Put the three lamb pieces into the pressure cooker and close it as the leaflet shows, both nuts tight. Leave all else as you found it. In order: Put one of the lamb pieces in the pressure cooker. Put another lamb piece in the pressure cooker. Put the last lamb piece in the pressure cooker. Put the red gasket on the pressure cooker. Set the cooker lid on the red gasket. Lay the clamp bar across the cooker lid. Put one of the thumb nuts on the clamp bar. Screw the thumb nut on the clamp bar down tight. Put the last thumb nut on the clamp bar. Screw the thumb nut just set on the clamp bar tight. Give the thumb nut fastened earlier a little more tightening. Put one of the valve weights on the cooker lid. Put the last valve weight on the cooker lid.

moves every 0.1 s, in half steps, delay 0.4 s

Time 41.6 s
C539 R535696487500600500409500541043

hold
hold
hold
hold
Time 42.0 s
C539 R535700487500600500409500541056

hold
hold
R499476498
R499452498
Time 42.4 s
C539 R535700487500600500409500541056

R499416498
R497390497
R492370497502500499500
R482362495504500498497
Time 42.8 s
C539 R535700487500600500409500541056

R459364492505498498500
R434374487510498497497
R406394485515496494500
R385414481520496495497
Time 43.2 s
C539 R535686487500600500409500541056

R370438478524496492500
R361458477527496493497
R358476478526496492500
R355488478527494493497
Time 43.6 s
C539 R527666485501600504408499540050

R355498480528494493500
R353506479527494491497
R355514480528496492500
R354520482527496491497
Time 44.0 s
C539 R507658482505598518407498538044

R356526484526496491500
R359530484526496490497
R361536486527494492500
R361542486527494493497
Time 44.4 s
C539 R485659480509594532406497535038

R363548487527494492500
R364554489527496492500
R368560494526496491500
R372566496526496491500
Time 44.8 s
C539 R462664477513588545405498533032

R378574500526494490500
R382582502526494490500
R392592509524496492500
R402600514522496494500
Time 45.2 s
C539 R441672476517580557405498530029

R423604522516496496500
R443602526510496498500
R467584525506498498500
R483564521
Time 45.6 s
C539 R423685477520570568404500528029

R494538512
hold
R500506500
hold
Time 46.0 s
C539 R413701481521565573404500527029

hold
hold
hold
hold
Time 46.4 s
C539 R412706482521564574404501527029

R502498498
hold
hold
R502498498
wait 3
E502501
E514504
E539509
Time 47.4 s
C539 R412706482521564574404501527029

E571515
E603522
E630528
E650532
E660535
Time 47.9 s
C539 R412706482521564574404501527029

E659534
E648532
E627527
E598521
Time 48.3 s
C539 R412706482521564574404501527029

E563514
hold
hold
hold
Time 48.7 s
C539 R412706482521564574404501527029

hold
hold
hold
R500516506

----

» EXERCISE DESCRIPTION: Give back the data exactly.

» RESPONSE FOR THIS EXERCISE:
Put the three lamb pieces into the pressure cooker and close it as the leaflet shows, both nuts tight. Leave all else as you found it. In order: Put one of the lamb pieces in the pressure cooker. Put another lamb piece in the pressure cooker. Put the last lamb piece in the pressure cooker. Put the red gasket on the pressure cooker. Set the cooker lid on the red gasket. Lay the clamp bar across the cooker lid. Put one of the thumb nuts on the clamp bar. Screw the thumb nut on the clamp bar down tight. Put the last thumb nut on the clamp bar. Screw the thumb nut just set on the clamp bar tight. Give the thumb nut fastened earlier a little more tightening. Put one of the valve weights on the cooker lid. Put the last valve weight on the cooker lid.

moves every 0.1 s, in half steps, delay 0.4 s

Time 41.6 s
C539 R535696487500600500409500541043

hold
hold
hold
hold
Time 42.0 s
C539 R535700487500600500409500541056

hold
hold
R499476498
R499452498
Time 42.4 s
C539 R535700487500600500409500541056

R499416498
R497390497
R492370497502500499500
R482362495504500498497
Time 42.8 s
C539 R535700487500600500409500541056

R459364492505498498500
R434374487510498497497
R406394485515496494500
R385414481520496495497
Time 43.2 s
C539 R535686487500600500409500541056

R370438478524496492500
R361458477527496493497
R358476478526496492500
R355488478527494493497
Time 43.6 s
C539 R527666485501600504408499540050

R355498480528494493500
R353506479527494491497
R355514480528496492500
R354520482527496491497
Time 44.0 s
C539 R507658482505598518407498538044

R356526484526496491500
R359530484526496490497
R361536486527494492500
R361542486527494493497
Time 44.4 s
C539 R485659480509594532406497535038

R363548487527494492500
R364554489527496492500
R368560494526496491500
R372566496526496491500
Time 44.8 s
C539 R462664477513588545405498533032

R378574500526494490500
R382582502526494490500
R392592509524496492500
R402600514522496494500
Time 45.2 s
C539 R441672476517580557405498530029

R423604522516496496500
R443602526510496498500
R467584525506498498500
R483564521
Time 45.6 s
C539 R423685477520570568404500528029

R494538512
hold
R500506500
hold
Time 46.0 s
C539 R413701481521565573404500527029

hold
hold
hold
hold
Time 46.4 s
C539 R412706482521564574404501527029

R502498498
hold
hold
R502498498
wait 3
E502501
E514504
E539509
Time 47.4 s
C539 R412706482521564574404501527029

E571515
E603522
E630528
E650532
E660535
Time 47.9 s
C539 R412706482521564574404501527029

E659534
E648532
E627527
E598521
Time 48.3 s
C539 R412706482521564574404501527029

E563514
hold
hold
hold
Time 48.7 s
C539 R412706482521564574404501527029

hold
hold
hold
R500516506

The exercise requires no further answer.